BACKGROUNDIt is becoming relatively common for handheld display devices (e.g., personal digital assistants (PDAs)) to store and display navigational maps. A generalized handheld electronic device might include a display (e.g., a liquid crystal display), an externally-mounted user input control (e.g., a group of buttons and/or a cursor device), and a controller having a memory that stores a library or database of maps. During operation of the device, a user may utilize the user input control to select a desired map from the library of maps. An image is then generated on the device's display representative of the selected map. However, due to the size and resolution of the display, it is often the case that the entire map cannot be clearly produced on the device's display at one time. Therefore, the generated image may have a field of view (FOV) that encompasses only a portion of the stored map. The user may then manipulate the FOV of the display utilizing the device's input control to explore the entire map, portion by portion. For example, a user may utilize the user input control to scroll the FOV of the image upward, downward, to the left, and to the right and to adjust the scale of the FOV (i.e., to zoom in and out) as desired.
Handheld display devices that require the manual manipulation of an externally-mounted user input control to adjust the display's FOV may be limited in certain respects. For example, the externally-mounted user input control may occupy a relatively large amount of space on the device's exterior that might otherwise accommodate a larger display screen or additional user inputs. Furthermore, the manner in which such externally-mounted user input controls are utilized to manipulate the display's FOV may not be intuitive to some users.

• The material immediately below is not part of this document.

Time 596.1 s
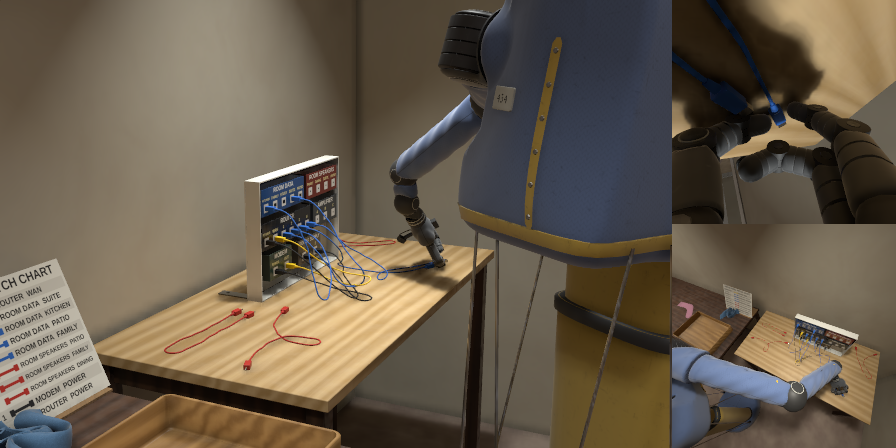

In view of the above, it is desirable to provide a handheld portable electronic device (e.g., a PDA, a keyfob, etc.) that includes a means for manipulating the FOV of a map image that is intuitive and that overcomes the disadvantages described above. Other desirable features and characteristics of the present invention will become apparent from the subsequent detailed description and the appended claims, taken in conjunction with the accompanying drawings and the foregoing technical field and background.
SUMMARYA handheld electronic device includes a display, a memory configured to store a map, and a motion sensor configured to monitor the movement of the handheld electronic device. A controller is coupled to the display, the memory, and the motion sensor. The controller is configured to generate an image on the display representative of a portion of the map, the image having a field of view (FOV). The controller is also configured to adjust the FOV of the image based upon the movement of the handheld electronic device as detected by the motion sensor.

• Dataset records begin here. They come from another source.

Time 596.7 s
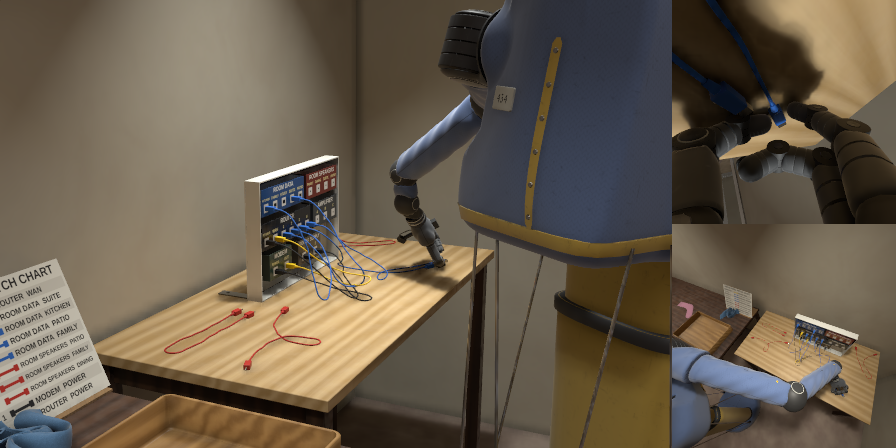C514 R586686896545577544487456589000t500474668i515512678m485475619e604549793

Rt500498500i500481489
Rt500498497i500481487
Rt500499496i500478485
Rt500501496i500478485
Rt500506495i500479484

The present invention will hereinafter be described in conjunction with the following drawing figures, wherein like numerals denote like elements, and:
The following detailed description is merely exemplary in nature and is not intended to limit the invention or the application and uses of the invention. Furthermore, there is no intention to be bound by any expressed or implied theory presented in the preceding technical field, background, brief summary, or the following detailed description.
Controller 26 may comprise any processing device suitable for performing the various methods, process, tasks, calculations, and display functions described herein below. In this respect, central controller 26 may comprise (or be associated with) any number of individual microprocessors, navigational equipment, memories, power supplies, storage devices, interface cards, and other standard components known in the art. Furthermore, controller 26 may include or cooperate with any number of software programs (e.g., cartographic map display programs) or instructions.

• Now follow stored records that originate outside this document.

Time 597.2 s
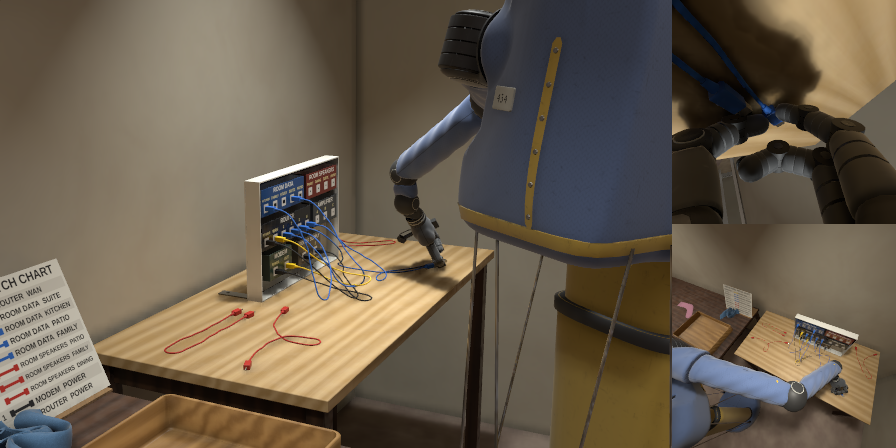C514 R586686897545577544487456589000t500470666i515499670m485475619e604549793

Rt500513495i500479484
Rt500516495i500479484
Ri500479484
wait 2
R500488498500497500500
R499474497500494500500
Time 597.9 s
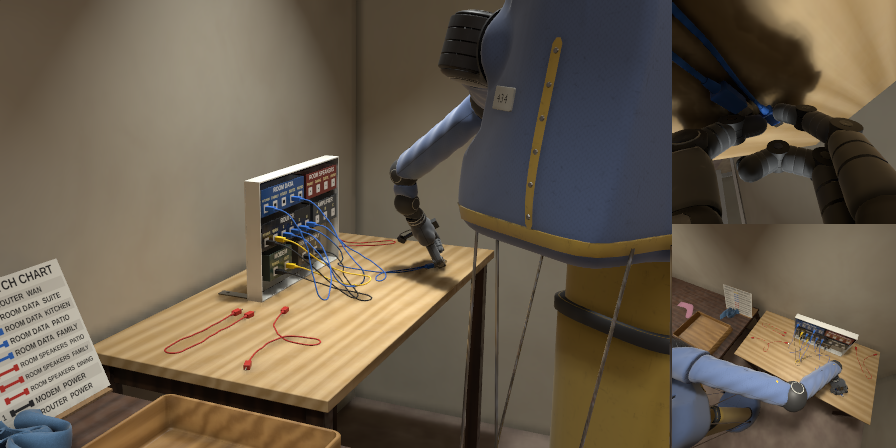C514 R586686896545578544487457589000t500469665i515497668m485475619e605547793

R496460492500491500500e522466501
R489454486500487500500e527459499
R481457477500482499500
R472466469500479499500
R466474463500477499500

Motion sensor 24 comprises any device suitable for measuring the movement of handheld electronic device 20, including, for example, various gyroscopes and accelerometers. In a preferred embodiment, motion sensor 24 takes the form of at least one solid state accelerometer; e.g., a circular spring mounted concentrically to a pin or wire that passes freely through the center of the circular spring. When motion sensor 24 experiences any significant amount of motion, the spring deflects and contacts the pin or wire to complete an electrical circuit. When the motion ceases, the surrounding spring returns to its quiescent state wherein the pin or wire is not contacted. Such solid statement accelerometers are well-known in the art and may be particularly desirable for deployment within handheld electronic device 20 due to their modest power requirements.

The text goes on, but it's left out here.